Abstract
Which came first, the total differential or the partial derivative?
This seems like a simple question, because the total differential of a function $z=f(x,y)$ is defined in all the textbooks as
$$\begin{equation} dz = f_x(x,y) \, dx + f_y(x,y) \, dy, \cssId{totdiffdef}{\tag{1}} \end{equation}$$
with the obvious modifications when $f$ is a function of three or more variables.
If we understand the question “Which came first?” in the historical sense, however, we get the opposite answer, because the total differential is as old as the calculus itself, whereas partial derivatives were only defined in the 18th century.
In the integral calculus, we learn how to find integrals of functions. However, the first part of calculus, in which we learn how to find derivatives, is called the differential calculus, not the derivative calculus. Similarly, the course where we learn to solve equations involving derivatives is called Differential Equations.
What’s a differential, then?
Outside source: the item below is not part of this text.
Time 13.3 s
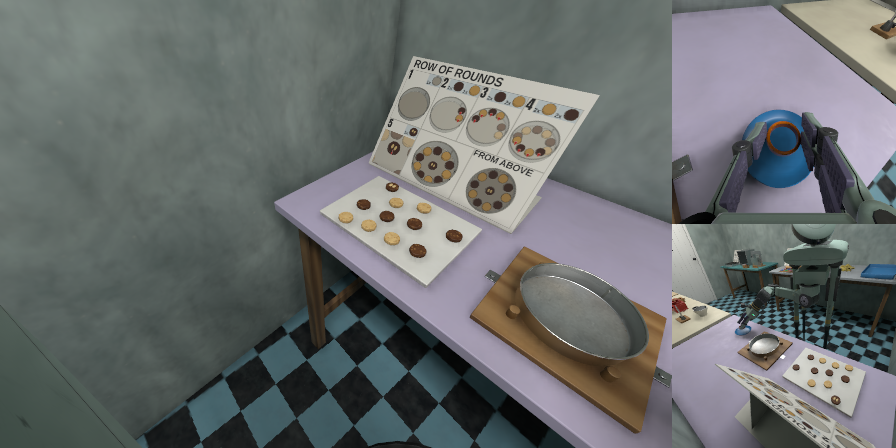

Modern textbooks usually define it in the chapter on applications of the derivative as $dy = f'(x) \, dx$, analogously to 1. The definition is often motivated as giving a local linear approximation to a function. This is particularly unsatisfying, given that the section on differentials frequently follows the section on Newton’s method for finding roots. We only appreciate the true value of these differentials in a later chapter, when we encounter integration by substitution.
In 1696, however, in the first calculus textbookFootnote1 BPS15, 2, the Marquis de l’Hôpital (1661–1704) defined the differential as follows:
Definition II. The infinitely small portion by which a variable quantity continually increases or decreases is called the Differential.
That is, a differential is an infinitely small increment in a variable. In the 17th century, some mathematicians were quite comfortable making arguments about infinitely small quantities, or infinitesimals, even though their reasoning was far from rigorous by current standards. Arguments involving infinitesimals date back at least as far as the determination of the area of a circle by Johannes Kepler (1571–1630). In fact, Archimedes (ca. 287–ca. 212 BCE) used the closely related method of indivisibles as a method of discovery (as opposed to proof) in his treatise The MethodFootnote2 Kat09, 103–110, 514–516.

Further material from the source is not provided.